On ne reprochera pas non plus à la mise en scène son matériau composite – humour grotesque des dragons de Moralès, lecture sociale du troisième acte suivie d’une onirique pantomime de corrida, exposition crue de la mort dans le finale – qui s’illustre dans les costumes bigarrés de Mercè Paloma. Enfin, la saturation visuelle due au grand nombre de protagonistes est équilibrée par le minimalisme des décors d’Alfons Flores : un drapeau espagnol trônant au centre de la scène dans le premier acte est remplacé dans le second par un imposant taureau découpé dans un panneau noir, alors qu’un grand cercle blanc (symbole de l’arène) suffit au finale tragique et fatal.

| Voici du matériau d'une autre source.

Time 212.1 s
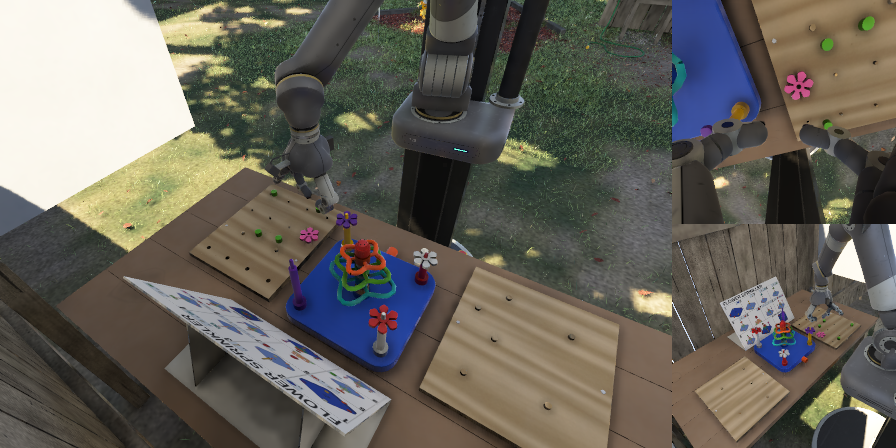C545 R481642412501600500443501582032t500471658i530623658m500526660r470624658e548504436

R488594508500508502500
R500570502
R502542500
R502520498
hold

Carmen à l'Opéra national de Paris
© Guergana Damianova / Opéra national de Paris

Mise à mal par l’emploi récurrent des chœurs dont on reprochera le manque d’ensemble, la lisibilité dramatique se trouve facilitée par une distribution charismatique. En prima donna, Gaëlle Arquez fait preuve d’une grande aisance vocale et d’une présence scénique magnétique ! Abordant le personnage dans sa dimension humaine et donc dans toute sa complexité, la chanteuse adopte des tempos libres – toujours habilement suivis dans la fosse – au fil d’une interprétation menée avec l’assurance des plus grandes. Les phrasés sont incarnés, la diction est élégante, et le timbre pulsionnel répond aux exigences dramatiques : rond et chaud dans la séguedille qui clôt le premier acte, il se fait ensuite rougeoyant et torride dans le duo de l’acte II avant de se noircir à l’annonce de sa mort prochaine.

Michael Spyres (Don José) et Gaëlle Arquez (Carmen)
© Guergana Damianova / Opéra national de Paris

Malheureusement, le duo est quelque peu déséquilibré par un Michael Spyres timide : malgré une voix cuivrée et puissante – trop impériale, elle figure mal le couard soupirant qu’est Don José dans la première partie – le ténor craint quelques aigus et fatigue dans l’exigeant quatrième acte. En revanche, Golda Schulz campe une Micaëla très pertinente pour ses débuts à l’Opéra de Paris, rendue plus ingénue que puritaine grâce à son soprano velouté. Complétant le quatuor, le baryton Lucas Meachem interprète le toréro Escamillo avec une juste autorité virile, mais sans grand caractère. À l'inverse, soulignons la performance d’Andrea Cueva Molnar qui incarne une Frasquita écervelée, dont le soprano énergique, agile et précis relève le trio des cartes avec brio.

Malgré ces quelques ingrédients, la recette de la potion magique reste bien gardée par cette production qui reste d’une mordante actualité et semble avoir découvert sa fontaine de jouvence dans cette nouvelle incarnation musicale, scénique et vocale.